Copyright Nomagno 2021, 2022

It is recommended to use the “.h5asm” extension for H5VM assembly documents (where applicable). H5VM assembly is identified by the MIME type text/h5asm

It is recommended to use the “.h5bin” extension for H5VM binary executables (where applicable). H5VM binary drives are identified by the MIME type application/h5bin

It is recommended to use the “.h5drive” extension for H5VM read-only drives (where applicable). H5VM binary drives are identified by the MIME type application/h5drive

The Halfive virtual machine


The Halfive virtual machine, henceforth referred to H5VM, is a standardized, but not fully defined, execution engine for code. This code may be interpreted directly from the assembly format, executed directly from the binary format, or executed in any other equivalent way.

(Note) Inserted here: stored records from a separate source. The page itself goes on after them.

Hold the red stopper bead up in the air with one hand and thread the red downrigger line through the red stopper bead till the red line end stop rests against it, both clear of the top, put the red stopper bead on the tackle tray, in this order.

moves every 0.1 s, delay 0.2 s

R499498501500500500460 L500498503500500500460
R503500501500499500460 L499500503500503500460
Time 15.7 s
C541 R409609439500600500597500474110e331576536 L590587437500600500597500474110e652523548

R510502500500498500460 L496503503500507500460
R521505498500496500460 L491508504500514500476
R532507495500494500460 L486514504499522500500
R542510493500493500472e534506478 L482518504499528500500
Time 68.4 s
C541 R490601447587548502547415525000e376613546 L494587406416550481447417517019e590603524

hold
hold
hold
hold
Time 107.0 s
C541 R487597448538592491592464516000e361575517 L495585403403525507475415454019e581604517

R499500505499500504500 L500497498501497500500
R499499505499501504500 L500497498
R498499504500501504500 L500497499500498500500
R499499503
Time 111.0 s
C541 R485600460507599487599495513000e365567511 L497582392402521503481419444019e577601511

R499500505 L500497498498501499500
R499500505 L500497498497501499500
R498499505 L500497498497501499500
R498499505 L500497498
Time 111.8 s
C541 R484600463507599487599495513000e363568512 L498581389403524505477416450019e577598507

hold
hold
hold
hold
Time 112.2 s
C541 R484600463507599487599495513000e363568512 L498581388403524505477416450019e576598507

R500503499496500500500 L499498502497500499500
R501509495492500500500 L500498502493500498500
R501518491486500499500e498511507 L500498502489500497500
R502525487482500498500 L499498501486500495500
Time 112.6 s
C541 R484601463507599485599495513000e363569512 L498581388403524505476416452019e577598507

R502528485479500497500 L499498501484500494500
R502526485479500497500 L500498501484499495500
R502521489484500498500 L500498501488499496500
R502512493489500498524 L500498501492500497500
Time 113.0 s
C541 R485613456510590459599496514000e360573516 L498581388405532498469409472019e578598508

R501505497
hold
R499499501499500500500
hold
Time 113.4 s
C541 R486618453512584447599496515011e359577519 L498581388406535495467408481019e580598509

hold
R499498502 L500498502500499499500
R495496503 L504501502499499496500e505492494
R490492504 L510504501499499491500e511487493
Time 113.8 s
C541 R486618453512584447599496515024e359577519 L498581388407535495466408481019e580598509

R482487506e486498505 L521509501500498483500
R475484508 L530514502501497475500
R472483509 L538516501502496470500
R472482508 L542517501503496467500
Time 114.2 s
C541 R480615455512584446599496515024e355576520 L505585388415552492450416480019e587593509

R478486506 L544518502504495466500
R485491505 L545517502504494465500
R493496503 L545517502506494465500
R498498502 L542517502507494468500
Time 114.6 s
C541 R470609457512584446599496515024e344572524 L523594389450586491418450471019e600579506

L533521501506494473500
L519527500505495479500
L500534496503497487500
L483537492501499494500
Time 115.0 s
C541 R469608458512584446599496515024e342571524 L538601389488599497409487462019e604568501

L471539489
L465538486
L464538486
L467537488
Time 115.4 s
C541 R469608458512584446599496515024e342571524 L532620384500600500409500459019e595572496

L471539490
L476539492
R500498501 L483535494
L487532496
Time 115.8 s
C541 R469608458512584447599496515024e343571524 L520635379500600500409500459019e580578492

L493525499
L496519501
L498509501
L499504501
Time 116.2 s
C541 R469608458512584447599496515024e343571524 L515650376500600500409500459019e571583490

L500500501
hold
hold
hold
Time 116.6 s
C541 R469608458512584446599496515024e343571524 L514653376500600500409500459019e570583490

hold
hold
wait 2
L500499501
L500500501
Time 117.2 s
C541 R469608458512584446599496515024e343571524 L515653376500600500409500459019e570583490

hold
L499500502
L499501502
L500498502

The H5VM Instruction notation

The instruction set for the virtual machine is composed of precisely 16 instructions, whose functioning is documented with the following notation: inst ARG1 ARG2, where ARGx may be noted as either Vx, Rx, or ID. There are three types of arguments: literals, pointers, and addresses. Literals are prefixed by equal =XXXX, pointers by and &XXXX, and addresses are not XXXX. All are always written down in hexadecimal base when not talking about the binary format. Arguments of type Vx take literals, pointers and addresses, those of type Rx take only addresses and pointers, and the ones denoted ID take only literals. POINTERS AND LITERALS SHALL NEVER BE COMBINED IN AN INSTRUCTION’S ARGUMENTS


H5VM Memory layout (Code memory and data memory)

IMPORTANT NOTE: ALL MEMORY IN CODE AND DATA MEMBERS HAS TO BE INITIALIZED TO 0 (ZERO)!

Following the legacy Harvard architecture, H5VM loads code and data separately into different ‘chips’, memory sections, or however it may be implemented. The executable section will be henceforth referred to as ‘code member’, and the data section will be henceforth referred to as ‘data member’.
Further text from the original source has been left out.